Macrocosmos published the introductory thesis behind IOTA (SN9), arguing that the next decade of AI economics will be decided by who extracts the most intelligence per installed watt rather than who installs the most GPUs.

The core idea is “liquid training”: converting AI training from a long-running, fragile, colocated workload into interruptible work that fills compute gaps rather than forming the bedrock. The proof points already exist on IOTA and through the published Orion-100B results, which trained 100B-parameter models at 30% of the cost of centralized paradigms using heterogeneous, non-frontier hardware.
Macrocosmos is taking IOTA to market with pilot customers in the second half of 2026.
The Core Argument
Macrocosmos opens with a single observation: compute is the limiting reagent of modern intelligence, and the AI industry currently buys it the way the early-20th-century chemical industry bought crude oil.

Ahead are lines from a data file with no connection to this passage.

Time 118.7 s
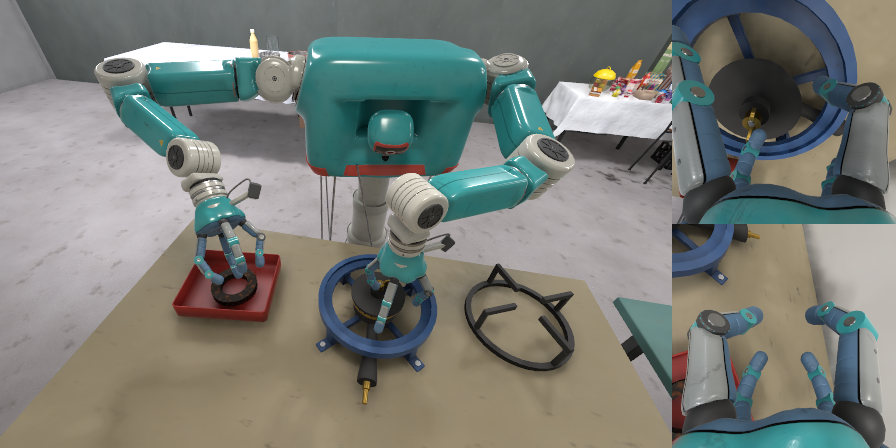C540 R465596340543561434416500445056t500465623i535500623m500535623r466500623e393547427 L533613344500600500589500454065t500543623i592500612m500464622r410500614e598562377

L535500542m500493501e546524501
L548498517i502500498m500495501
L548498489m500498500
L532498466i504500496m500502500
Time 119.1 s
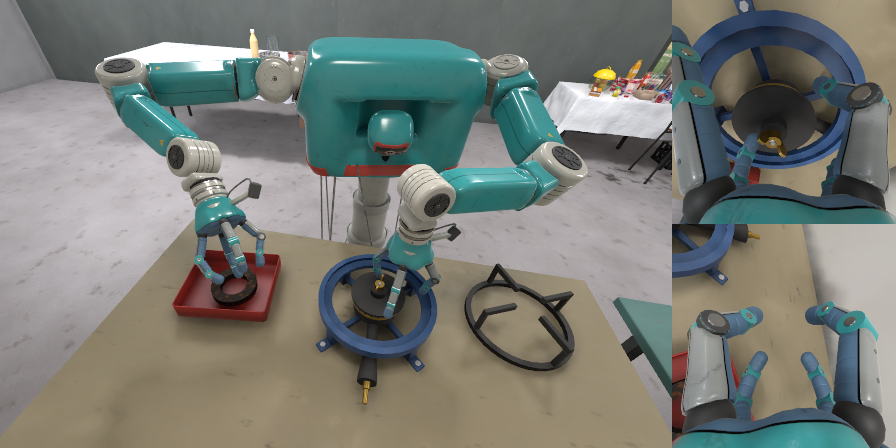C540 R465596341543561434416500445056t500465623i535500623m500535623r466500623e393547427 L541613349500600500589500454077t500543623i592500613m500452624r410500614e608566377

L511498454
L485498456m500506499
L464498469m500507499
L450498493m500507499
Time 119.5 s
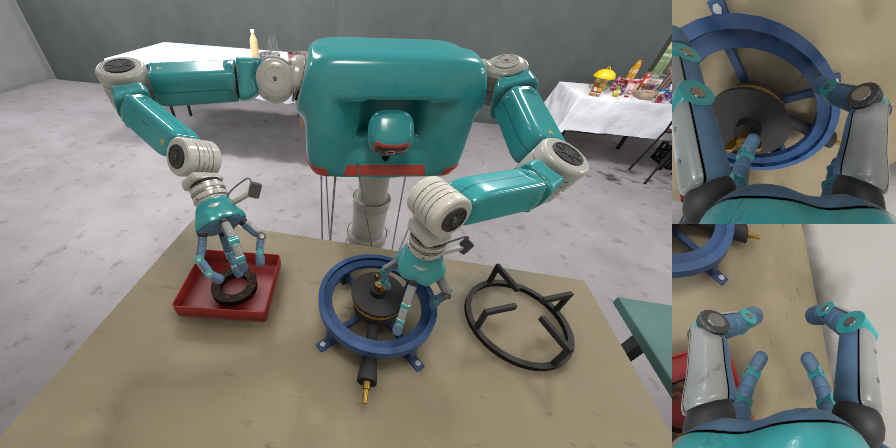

Undifferentiated, in bulk, from a handful of integrated producers. The thesis breaks down as:
1. The Old Model Does Not Scale To Today’s Workloads
A monolithic buyer worked when there was one consumer. It breaks under dozens of training, inference, and fine-tuning workloads competing for the same finite GPU pool.
2. Efficiency, Not Capacity, Is The New Scarce Position
When everyone buys the same chips, the edge shifts from how much you own to how productively you use what you already have.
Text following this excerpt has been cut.